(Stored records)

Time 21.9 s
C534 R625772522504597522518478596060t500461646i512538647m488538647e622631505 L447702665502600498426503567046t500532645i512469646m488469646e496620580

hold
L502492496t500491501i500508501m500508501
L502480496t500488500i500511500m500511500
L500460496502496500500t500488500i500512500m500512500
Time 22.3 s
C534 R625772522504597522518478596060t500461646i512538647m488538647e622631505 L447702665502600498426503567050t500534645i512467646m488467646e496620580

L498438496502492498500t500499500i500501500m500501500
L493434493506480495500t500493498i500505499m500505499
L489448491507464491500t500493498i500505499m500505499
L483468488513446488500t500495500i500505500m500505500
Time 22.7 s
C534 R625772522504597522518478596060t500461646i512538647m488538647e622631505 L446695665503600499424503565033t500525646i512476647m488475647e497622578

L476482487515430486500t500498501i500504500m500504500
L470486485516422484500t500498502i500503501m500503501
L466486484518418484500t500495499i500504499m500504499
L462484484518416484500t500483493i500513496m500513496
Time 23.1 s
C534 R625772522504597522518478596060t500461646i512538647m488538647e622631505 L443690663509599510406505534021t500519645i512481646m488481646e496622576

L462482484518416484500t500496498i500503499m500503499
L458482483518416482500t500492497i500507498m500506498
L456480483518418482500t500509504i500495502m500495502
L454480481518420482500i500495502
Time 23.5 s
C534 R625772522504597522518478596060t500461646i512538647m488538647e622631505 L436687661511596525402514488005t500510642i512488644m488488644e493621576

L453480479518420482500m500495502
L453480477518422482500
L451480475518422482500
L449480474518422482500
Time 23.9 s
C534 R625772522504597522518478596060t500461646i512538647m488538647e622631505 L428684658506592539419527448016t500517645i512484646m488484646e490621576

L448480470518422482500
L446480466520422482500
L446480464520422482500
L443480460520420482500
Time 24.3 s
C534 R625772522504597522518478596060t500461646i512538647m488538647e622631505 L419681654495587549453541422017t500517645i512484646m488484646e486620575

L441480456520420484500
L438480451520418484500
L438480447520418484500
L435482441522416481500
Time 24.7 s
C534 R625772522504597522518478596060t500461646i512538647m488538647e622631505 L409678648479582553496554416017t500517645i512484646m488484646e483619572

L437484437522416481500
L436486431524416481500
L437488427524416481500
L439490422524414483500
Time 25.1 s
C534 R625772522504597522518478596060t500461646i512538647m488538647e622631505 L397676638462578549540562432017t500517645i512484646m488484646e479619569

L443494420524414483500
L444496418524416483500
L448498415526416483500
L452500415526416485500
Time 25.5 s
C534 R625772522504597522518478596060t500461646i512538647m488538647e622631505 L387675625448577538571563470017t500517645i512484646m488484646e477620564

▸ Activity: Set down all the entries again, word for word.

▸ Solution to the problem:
Time 21.9 s
C534 R625772522504597522518478596060t500461646i512538647m488538647e622631505 L447702665502600498426503567046t500532645i512469646m488469646e496620580

hold
L502492496t500491501i500508501m500508501
L502480496t500488500i500511500m500511500
L500460496502496500500t500488500i500512500m500512500
Time 22.3 s
C534 R625772522504597522518478596060t500461646i512538647m488538647e622631505 L447702665502600498426503567050t500534645i512467646m488467646e496620580

L498438496502492498500t500499500i500501500m500501500
L493434493506480495500t500493498i500505499m500505499
L489448491507464491500t500493498i500505499m500505499
L483468488513446488500t500495500i500505500m500505500
Time 22.7 s
C534 R625772522504597522518478596060t500461646i512538647m488538647e622631505 L446695665503600499424503565033t500525646i512476647m488475647e497622578

L476482487515430486500t500498501i500504500m500504500
L470486485516422484500t500498502i500503501m500503501
L466486484518418484500t500495499i500504499m500504499
L462484484518416484500t500483493i500513496m500513496
Time 23.1 s
C534 R625772522504597522518478596060t500461646i512538647m488538647e622631505 L443690663509599510406505534021t500519645i512481646m488481646e496622576

L462482484518416484500t500496498i500503499m500503499
L458482483518416482500t500492497i500507498m500506498
L456480483518418482500t500509504i500495502m500495502
L454480481518420482500i500495502
Time 23.5 s
C534 R625772522504597522518478596060t500461646i512538647m488538647e622631505 L436687661511596525402514488005t500510642i512488644m488488644e493621576

L453480479518420482500m500495502
L453480477518422482500
L451480475518422482500
L449480474518422482500
Time 23.9 s
C534 R625772522504597522518478596060t500461646i512538647m488538647e622631505 L428684658506592539419527448016t500517645i512484646m488484646e490621576

L448480470518422482500
L446480466520422482500
L446480464520422482500
L443480460520420482500
Time 24.3 s
C534 R625772522504597522518478596060t500461646i512538647m488538647e622631505 L419681654495587549453541422017t500517645i512484646m488484646e486620575

L441480456520420484500
L438480451520418484500
L438480447520418484500
L435482441522416481500
Time 24.7 s
C534 R625772522504597522518478596060t500461646i512538647m488538647e622631505 L409678648479582553496554416017t500517645i512484646m488484646e483619572

L437484437522416481500
L436486431524416481500
L437488427524416481500
L439490422524414483500
Time 25.1 s
C534 R625772522504597522518478596060t500461646i512538647m488538647e622631505 L397676638462578549540562432017t500517645i512484646m488484646e479619569

L443494420524414483500
L444496418524416483500
L448498415526416483500
L452500415526416485500
Time 25.5 s
C534 R625772522504597522518478596060t500461646i512538647m488538647e622631505 L387675625448577538571563470017t500517645i512484646m488484646e477620564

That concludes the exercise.